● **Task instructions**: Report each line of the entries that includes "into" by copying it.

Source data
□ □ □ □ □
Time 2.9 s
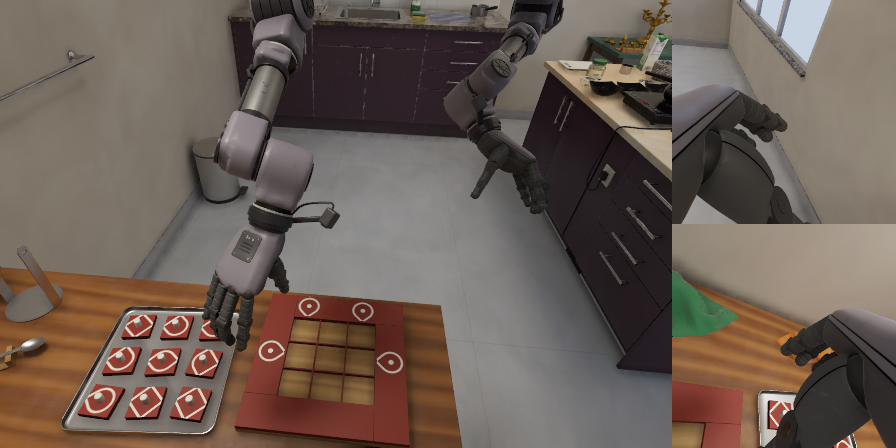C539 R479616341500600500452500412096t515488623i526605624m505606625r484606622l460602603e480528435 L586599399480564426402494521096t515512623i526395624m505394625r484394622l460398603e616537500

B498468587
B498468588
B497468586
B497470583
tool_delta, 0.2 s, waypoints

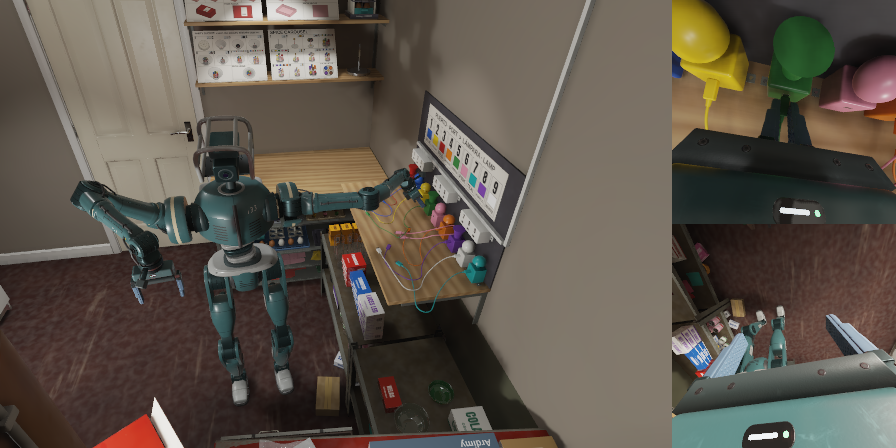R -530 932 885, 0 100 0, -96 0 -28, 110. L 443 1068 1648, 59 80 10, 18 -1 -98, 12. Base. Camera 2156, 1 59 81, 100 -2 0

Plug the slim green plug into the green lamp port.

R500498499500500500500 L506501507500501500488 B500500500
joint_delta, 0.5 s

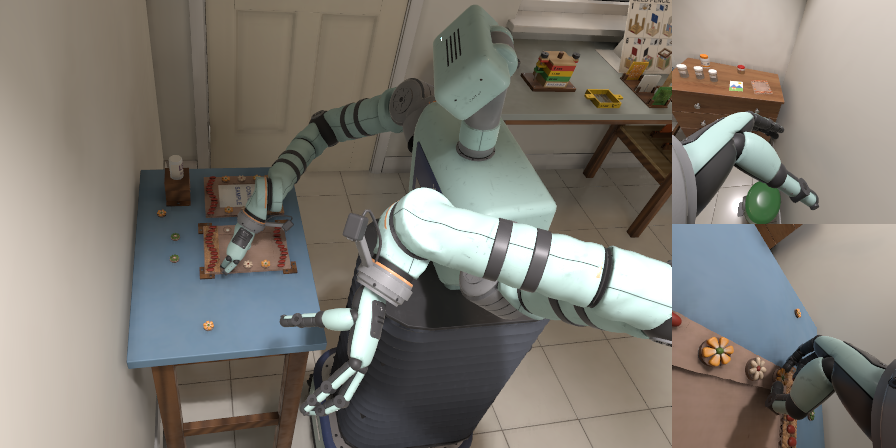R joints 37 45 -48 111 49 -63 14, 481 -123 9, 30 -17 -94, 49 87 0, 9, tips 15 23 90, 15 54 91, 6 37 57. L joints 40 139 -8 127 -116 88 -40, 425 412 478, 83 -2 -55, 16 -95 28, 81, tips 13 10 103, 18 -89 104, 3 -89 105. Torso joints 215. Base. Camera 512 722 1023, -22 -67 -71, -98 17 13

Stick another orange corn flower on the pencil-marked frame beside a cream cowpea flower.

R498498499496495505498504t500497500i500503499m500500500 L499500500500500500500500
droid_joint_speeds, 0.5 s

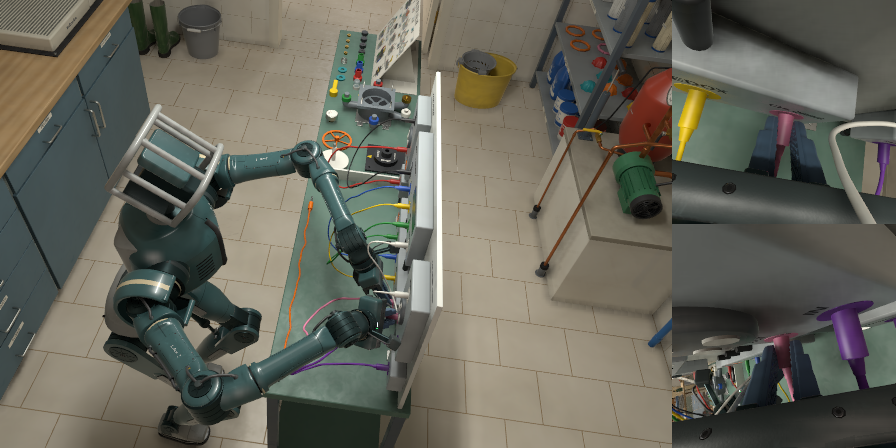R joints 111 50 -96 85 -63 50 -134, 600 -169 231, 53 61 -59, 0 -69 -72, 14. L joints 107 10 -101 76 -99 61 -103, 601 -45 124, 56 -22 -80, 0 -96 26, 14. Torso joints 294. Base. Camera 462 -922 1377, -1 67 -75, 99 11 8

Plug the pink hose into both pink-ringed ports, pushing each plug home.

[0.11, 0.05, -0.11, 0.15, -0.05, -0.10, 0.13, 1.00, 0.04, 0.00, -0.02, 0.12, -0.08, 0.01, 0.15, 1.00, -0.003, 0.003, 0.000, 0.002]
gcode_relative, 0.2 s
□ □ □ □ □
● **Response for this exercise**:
Plug the slim green plug into the green lamp port.
Plug the pink hose into both pink-ringed ports, pushing each plug home.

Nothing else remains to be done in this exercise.